The burning flush drains from his face and he is visibly calmed, still talking too fast though, and moving a bit too jerkingly.

“I like the window, if you don’t mind” he offers and I hear the disinterested murmur of a car full of people turning back to their own concerns, disappointed that they’d stopped for a show that never materialized.

“I really don’t mind.” I assure him and find myself holding the damned box while he tries to stuff a half dozen plastic grocery bags, filled to the point of bursting, under both our seats. The weight of my backpack insinuates its heft on my shoulders, and I remember that I still don’t have anywhere to stow my things. I start scanning the still-open overhead compartments for a few unclaimed inches of space. I heave the backpack up into an impossibly small spot and decide to just adopt the Zen view of my duffle bags as portable footstools. We still have this awkward box to contend with, though, and there was no way it is going to fit in the shortened clearance between our seats and the overhead compartment.

“What do with so with this,” I clear my throat and venture the question for which I truly didn’t care what the answer is.

All of a sudden the young man bounces up on the seat and pulls the packing tape away from the top of the box. Again I feet all the eyes within the train rivet on our strange little duet as he stretches one arm down into the mouth of the box. In a singular, sweeping motion, he pulls something up, too quickly for it to register as a specific object in my mind. All that really catches my attention is the sharp glint of flashing light as the elongated thing passes under the florescent lights of the center aisle. That … and the collective, gasping heave that lurches from the other passengers.

My eyes focus and I realize I am staring at my own reflection, beaming back from the unmarred silver face of a medieval sword.
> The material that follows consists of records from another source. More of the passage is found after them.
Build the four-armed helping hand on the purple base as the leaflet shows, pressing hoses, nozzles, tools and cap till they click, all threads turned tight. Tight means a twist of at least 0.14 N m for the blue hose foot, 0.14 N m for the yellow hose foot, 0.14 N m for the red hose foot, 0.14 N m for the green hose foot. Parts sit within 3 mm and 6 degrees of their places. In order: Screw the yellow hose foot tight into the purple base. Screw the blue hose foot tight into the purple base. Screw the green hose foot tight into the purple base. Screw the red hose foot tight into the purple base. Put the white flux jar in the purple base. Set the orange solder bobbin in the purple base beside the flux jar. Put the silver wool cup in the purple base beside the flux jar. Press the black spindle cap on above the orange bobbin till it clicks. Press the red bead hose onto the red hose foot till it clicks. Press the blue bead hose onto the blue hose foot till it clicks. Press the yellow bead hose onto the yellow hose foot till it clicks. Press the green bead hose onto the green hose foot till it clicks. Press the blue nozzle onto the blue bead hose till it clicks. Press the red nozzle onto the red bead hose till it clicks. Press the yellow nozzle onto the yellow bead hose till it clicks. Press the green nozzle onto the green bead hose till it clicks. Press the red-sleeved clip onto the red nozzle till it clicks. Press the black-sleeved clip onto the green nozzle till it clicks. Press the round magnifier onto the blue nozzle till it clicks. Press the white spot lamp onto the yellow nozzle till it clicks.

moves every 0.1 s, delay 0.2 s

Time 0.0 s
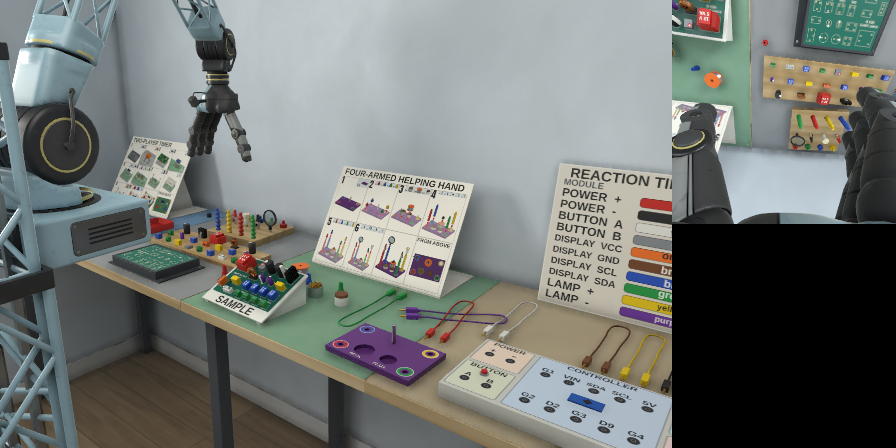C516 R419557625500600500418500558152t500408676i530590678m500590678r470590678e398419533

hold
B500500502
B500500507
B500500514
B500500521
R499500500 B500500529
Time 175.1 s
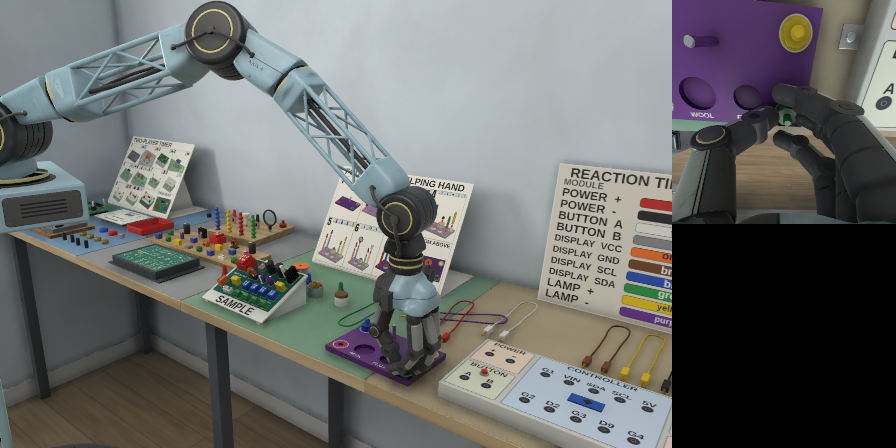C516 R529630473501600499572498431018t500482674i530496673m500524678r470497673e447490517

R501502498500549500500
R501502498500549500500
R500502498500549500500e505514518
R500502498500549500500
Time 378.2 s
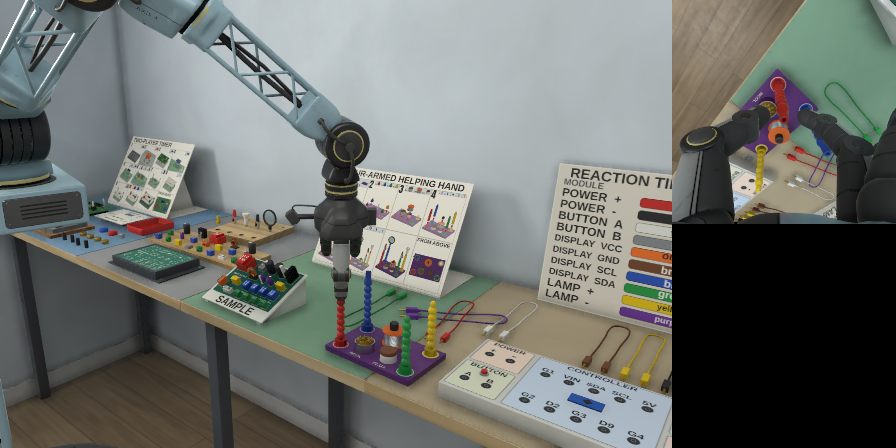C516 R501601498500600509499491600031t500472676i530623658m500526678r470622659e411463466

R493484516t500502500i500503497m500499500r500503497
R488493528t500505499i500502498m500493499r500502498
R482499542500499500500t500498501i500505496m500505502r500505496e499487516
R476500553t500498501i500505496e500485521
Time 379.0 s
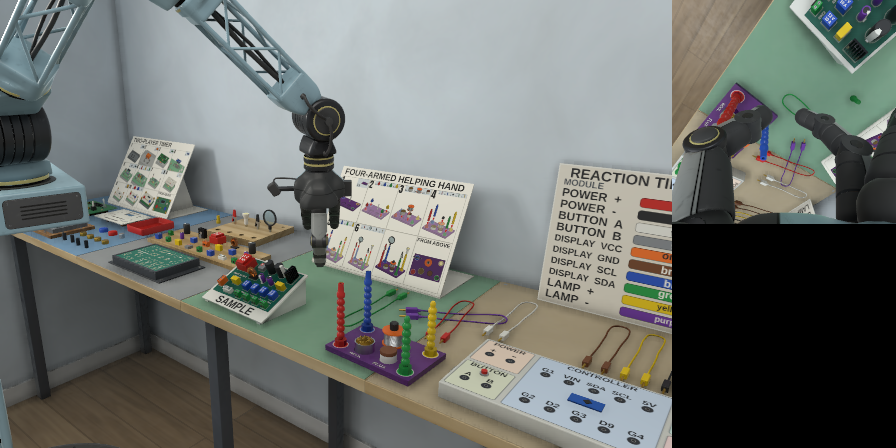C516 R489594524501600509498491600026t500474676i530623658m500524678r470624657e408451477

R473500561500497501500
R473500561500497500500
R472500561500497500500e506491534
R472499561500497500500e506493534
Now it’s at times like these that the oddest thoughts pop into my head. At this exact moment, all I can think is “I need a new bra... this one pinches.” My seat mate continues brandishing a sword, which, vaguely, I hear him explaining is an exact replica of a sword carried by 14th century knights in the south of England. For me, time slips into slow motion, his voice drawling as the stinted voices of excited train staff surged like great waves of molasses from both ends of the car. I feel a laugh boiling deep inside of me, welling up like a pyroclastic flow as it breaks the surface of my lips. I try to contain it but the whole scene is just too silly. I am bent over in gales of laughter as hands grab for my historic, psychotic traveling companion and others tug me away from the still-animated sword. This whole time all I can think of is that damned bra, wondering if the strap is tough enough to hold together through this earthquake of laughter, contorting my chest and strangling my breath.
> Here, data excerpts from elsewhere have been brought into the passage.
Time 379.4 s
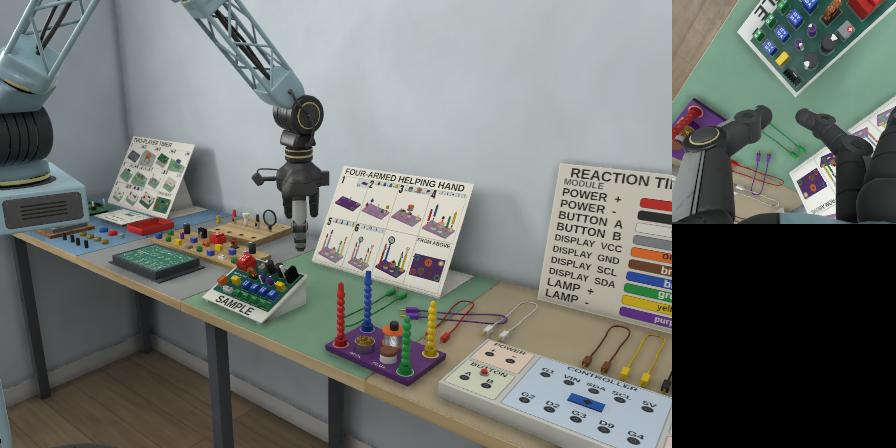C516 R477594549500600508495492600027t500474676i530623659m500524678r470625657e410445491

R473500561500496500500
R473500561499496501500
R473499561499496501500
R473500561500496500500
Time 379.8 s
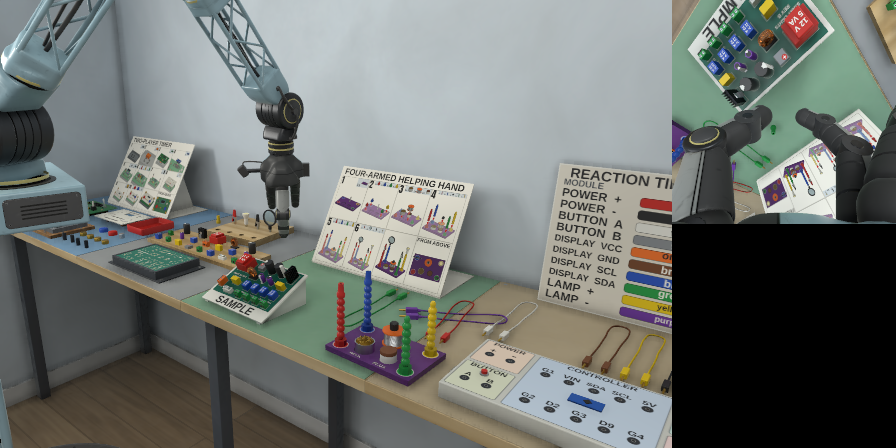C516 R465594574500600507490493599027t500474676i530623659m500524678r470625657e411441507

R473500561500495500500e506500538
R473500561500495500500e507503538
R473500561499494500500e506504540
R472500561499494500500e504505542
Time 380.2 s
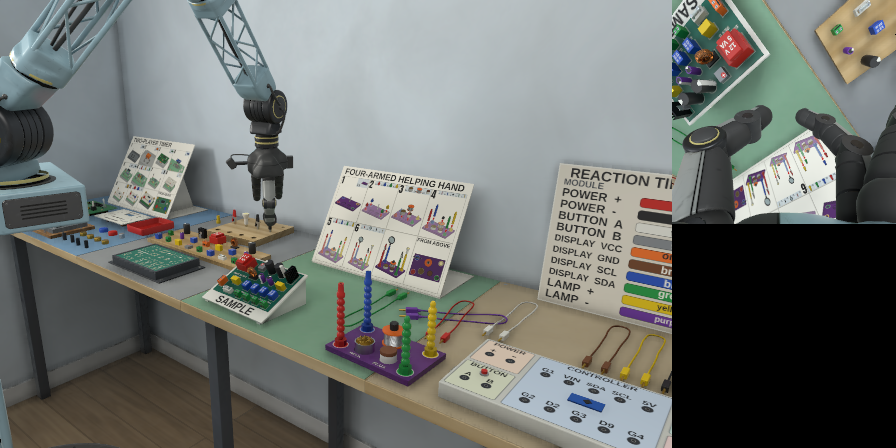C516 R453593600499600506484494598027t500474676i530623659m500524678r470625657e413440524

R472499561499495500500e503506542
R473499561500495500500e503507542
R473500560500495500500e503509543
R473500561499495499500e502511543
Somehow all the commotion dies down. I watch like a ghost from a few feet away as they confer with our swordsman. It seems apropos that they not only decide he is sane enough to remain on this train of fools, but they let him keep the sword. As the conductor beckons me back to my seat, I looked around at the sea of faces in the car. Already most have gone vacant, their eyes glazed as they read listlessly, or stare out the windows of the still-stationary train, memorizing the pockmarks in the stale concrete of the station walls. The rush of excitement only minutes ago has already evaporated. I think I am the only receptacle that still retains the memory.

I sink down into my seat, planting my feet like tulip bulbs around my duffle bags still plugging the space in front of me. Mr. Sword is still regaling me of tales of how the sword was forged and urging me to study the fine workmanship of the filigree on the handle. Picking up the obvious cues of the people around me, I opt for the vacant stare, nodding amiably at his trite conversation, and escaping back into the still-running movie reel at the back of mind. If I’m lucky, it’ll be playing the Three Stooges and I’ll be able to make some metaphysical sense of yet another day.